The campus novel, a book that sets academics centre stage and firmly at each other’s throats, only emerged over here in 1954 with Lucky Jim (Penguin Pounds 6.99) although America had been producing the genre since the late 1940s.

Something significant changed with Kingsley Amis’ Jim. Suddenly British authors discovered a whole new kind of hero. The academic was everything his or her creator might desire: witty, active and amoral. This new breed of hero also had the opportunity to pursue what Professor Bernard Bergonzi has called the traditional themes of fiction: power and sex.

Howard Kirk, Malcolm Bradbury’s History Man (Penguin Pounds 5.99) abused his academic freedom in order to gorge himself on both. He got away with it too. Professor Bradbury, himself a model of academic rectitude, sees the early appeal of the academic novel as lying in its ability to reflect the changing world of post war Britain. “The red brick university campus was a site of contemporary social and cultural transition, a world where culture is no longer taken for granted but struggled for and where rapid social transitions are taking place. Jim Dixon’s values were ordinary and provincial at a time when there was a marked movement away from metropolitan themes towards provincial subjects and a note of anti-Establishment protest.”

But the academic hero survived the era of the Angry Young Man in a way that the Angry Young Man himself did not. In the Wilson and Heath years he became the erudite observer of state-sponsored folly who can do little to influence events, but laments them like a middle-aged Thersites. Frederic Raphael never found himself a better spokesman than Gavin Pope in Glittering Prizes (out of print): “What sort of stuff are we actually going to put in the library? Summaries of summaries, epitomes of epitomes, the Modern Masters series of Modern Master, the Modern Mistresses series of Modern Mistresses and large quantities of the number you first thought of. In a word, baby-tins.”

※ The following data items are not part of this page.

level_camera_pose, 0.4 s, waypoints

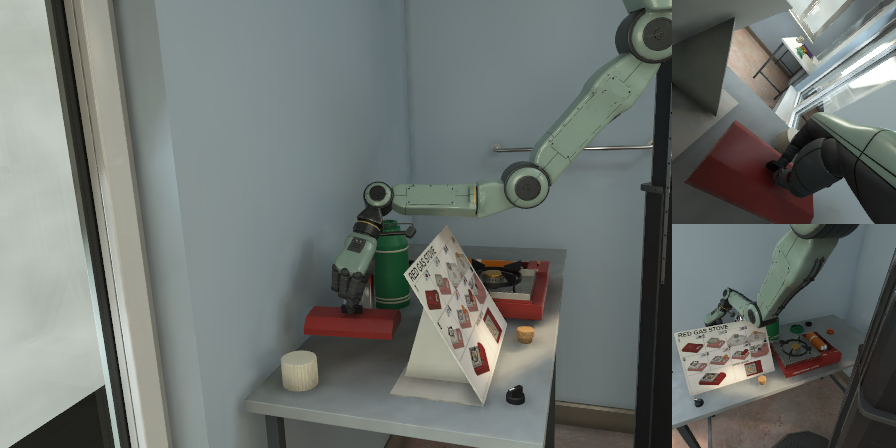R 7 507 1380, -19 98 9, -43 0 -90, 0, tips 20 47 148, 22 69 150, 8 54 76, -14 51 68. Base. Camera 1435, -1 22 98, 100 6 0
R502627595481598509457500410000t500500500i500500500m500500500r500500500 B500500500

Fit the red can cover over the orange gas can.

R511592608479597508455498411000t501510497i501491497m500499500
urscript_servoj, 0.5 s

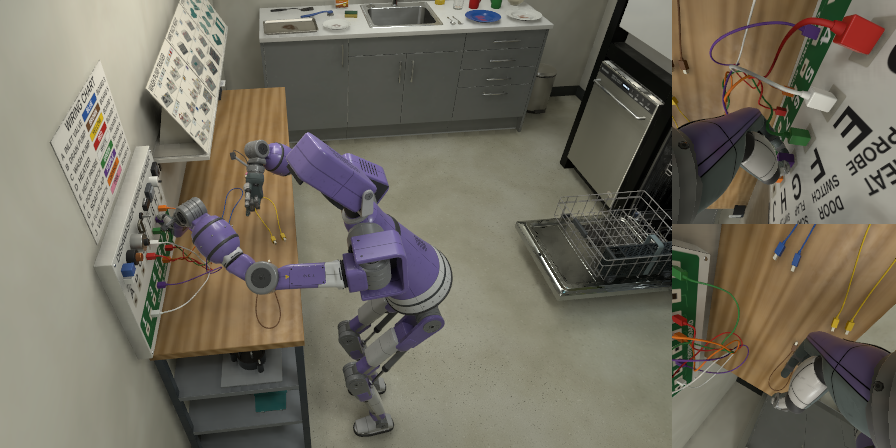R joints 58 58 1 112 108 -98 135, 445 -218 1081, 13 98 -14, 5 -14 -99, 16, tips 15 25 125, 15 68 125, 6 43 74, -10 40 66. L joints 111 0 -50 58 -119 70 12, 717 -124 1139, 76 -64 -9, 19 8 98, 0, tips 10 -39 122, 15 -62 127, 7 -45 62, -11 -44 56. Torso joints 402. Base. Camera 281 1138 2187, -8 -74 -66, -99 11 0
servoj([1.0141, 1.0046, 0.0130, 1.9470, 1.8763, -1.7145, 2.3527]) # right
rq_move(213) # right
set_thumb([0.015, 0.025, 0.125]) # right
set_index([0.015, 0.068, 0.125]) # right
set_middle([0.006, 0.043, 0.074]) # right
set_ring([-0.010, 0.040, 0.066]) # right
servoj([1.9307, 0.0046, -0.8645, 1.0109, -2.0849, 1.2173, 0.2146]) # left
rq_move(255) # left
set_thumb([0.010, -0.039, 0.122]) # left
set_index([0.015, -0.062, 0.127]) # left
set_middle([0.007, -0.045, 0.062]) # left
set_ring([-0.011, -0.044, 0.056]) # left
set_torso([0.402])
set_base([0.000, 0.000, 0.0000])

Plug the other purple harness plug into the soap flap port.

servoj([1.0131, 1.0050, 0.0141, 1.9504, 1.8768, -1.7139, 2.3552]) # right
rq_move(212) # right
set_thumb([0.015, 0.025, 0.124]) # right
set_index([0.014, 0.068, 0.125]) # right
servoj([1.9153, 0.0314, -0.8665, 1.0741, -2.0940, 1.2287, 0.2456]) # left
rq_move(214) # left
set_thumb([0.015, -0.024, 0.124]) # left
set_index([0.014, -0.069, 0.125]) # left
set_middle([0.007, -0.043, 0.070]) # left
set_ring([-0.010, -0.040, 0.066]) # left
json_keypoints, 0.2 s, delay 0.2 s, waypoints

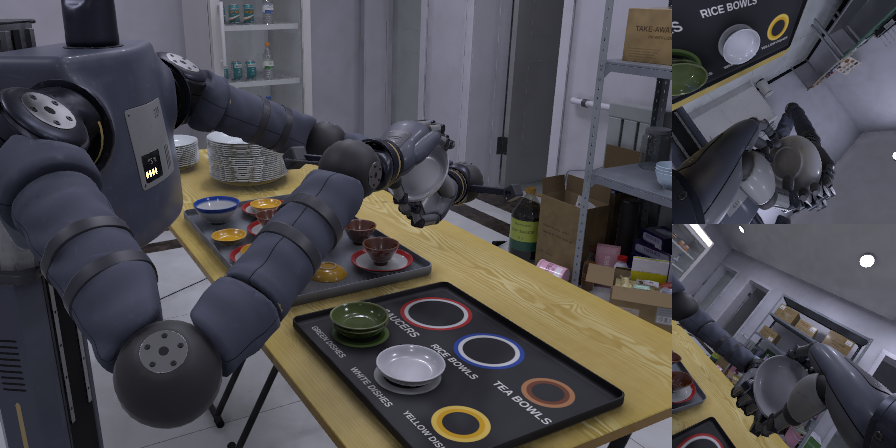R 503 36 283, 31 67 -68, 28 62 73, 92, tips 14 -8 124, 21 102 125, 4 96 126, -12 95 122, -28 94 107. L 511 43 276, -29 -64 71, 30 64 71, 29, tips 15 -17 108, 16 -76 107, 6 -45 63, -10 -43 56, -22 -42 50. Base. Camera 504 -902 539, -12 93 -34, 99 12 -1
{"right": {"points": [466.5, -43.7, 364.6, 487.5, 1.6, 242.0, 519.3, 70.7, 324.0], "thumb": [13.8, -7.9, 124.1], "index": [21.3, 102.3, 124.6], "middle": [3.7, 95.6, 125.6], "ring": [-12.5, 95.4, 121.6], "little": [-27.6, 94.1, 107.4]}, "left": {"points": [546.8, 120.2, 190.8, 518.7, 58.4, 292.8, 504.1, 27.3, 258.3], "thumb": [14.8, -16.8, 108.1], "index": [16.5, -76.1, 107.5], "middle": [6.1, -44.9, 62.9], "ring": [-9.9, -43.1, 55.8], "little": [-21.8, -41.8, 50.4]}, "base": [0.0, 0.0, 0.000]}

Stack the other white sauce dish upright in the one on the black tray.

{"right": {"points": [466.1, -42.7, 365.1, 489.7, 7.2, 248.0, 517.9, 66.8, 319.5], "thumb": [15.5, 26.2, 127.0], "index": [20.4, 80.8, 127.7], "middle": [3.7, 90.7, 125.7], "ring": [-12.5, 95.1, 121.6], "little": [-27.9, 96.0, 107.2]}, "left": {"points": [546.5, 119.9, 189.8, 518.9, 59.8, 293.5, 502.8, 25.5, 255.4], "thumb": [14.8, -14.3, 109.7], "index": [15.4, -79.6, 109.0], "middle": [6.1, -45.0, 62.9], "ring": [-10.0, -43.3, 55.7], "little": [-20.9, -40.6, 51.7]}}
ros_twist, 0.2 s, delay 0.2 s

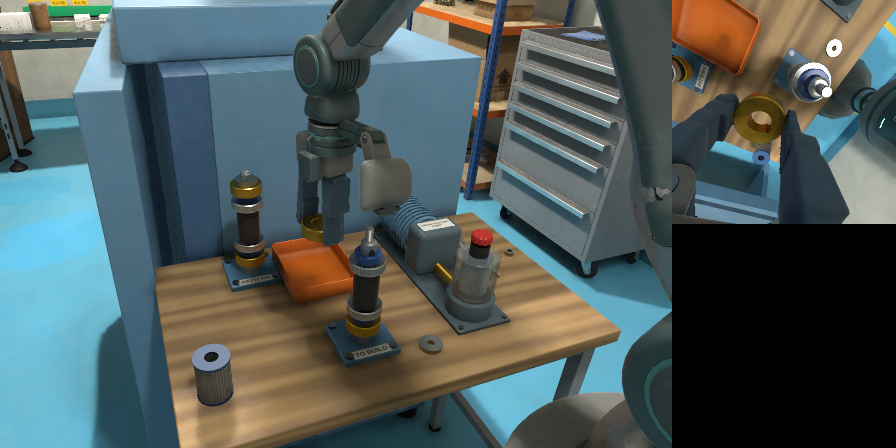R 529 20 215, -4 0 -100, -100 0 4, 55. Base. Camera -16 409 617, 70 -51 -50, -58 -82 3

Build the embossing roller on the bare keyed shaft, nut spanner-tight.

By the Eighties when David Lodge is writing Nice Work (Penguin) and Andrew Davies A Very Peculiar Practice (Coronet) the academic hero had become an eloquent but ineffectual St George, blasted by the demands of the Thatcherite Dragon. The barbarian of business ethics is at the porter’s lodge and academics, such as Robyn Penrose and Stephen Daker, have no choice but to give in. But they do so with a wry and knowing smile.

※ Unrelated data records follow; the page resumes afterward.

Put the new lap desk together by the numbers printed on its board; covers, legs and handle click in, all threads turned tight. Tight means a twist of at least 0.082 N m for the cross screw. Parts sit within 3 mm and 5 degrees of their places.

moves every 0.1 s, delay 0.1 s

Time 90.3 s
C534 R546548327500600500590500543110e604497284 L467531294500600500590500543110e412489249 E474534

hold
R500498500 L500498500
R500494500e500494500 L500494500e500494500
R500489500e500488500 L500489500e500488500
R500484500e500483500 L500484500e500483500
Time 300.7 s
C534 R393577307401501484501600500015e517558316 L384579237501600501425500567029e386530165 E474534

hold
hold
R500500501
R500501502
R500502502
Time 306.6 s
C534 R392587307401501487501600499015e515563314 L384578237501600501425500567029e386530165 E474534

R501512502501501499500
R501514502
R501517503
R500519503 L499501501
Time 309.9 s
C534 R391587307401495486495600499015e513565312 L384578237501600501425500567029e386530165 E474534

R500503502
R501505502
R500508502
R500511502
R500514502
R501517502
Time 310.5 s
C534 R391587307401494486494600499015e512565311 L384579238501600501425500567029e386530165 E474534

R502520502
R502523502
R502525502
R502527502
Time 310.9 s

However Andrew Davies sees the campus as offering novelists more than a mirror for society. “There is a tradition of university lecturers being picturesquely crazy which is an enormous help to any novelist who wants to spice up the narrative. There is only a certain amount of latitude when you write your policeman, dentist or TV producer. Use too much imagination and people will object that this character could never hold down the job.”

The university is also a world where a writer can justifiably sit four people down at a canteen table and draw legitimately on every character type. A poet can be elbow to elbow with an engineer, mathematical philosopher or orthopaedic surgeon.

Michael Frayn, whose Trick of It (Penguin) features an academic who actually marries his subject (the woman whose novels he teaches) believes that most novelists are fascinated by university lecturers. “Ninety seven per cent of novelists were once themselves students and therefore have a vague recollection of what academics are like and what they do, and believe they could have been academics themselves, if only they had not had better things to do than write weekly essays and pass exams.”

It is my theory that the academic hero is really what the author would ideally like to be. He has intellectual integrity (which we do not), he has security of tenure (which we do not), he is surrounded by youthful members of the opposite sex who find his work a turn on (which is not true in our case, but is certainly what we believe to be our due).

All this sex, security and integrity, as any university teacher will tell you, is nonsense. Most academics spend long hours marking, integrating teaching modules, strengthening links with industry and finessing their interdisciplinary throughput. But we novelists prefer to think differently. The sexy don has joined the knight, the detective and spy as literary hero.

Adrian Mourby’s first novel We Think the World of Him was published earlier this year by Sceptre. His second novel, about an academic, comes out next year.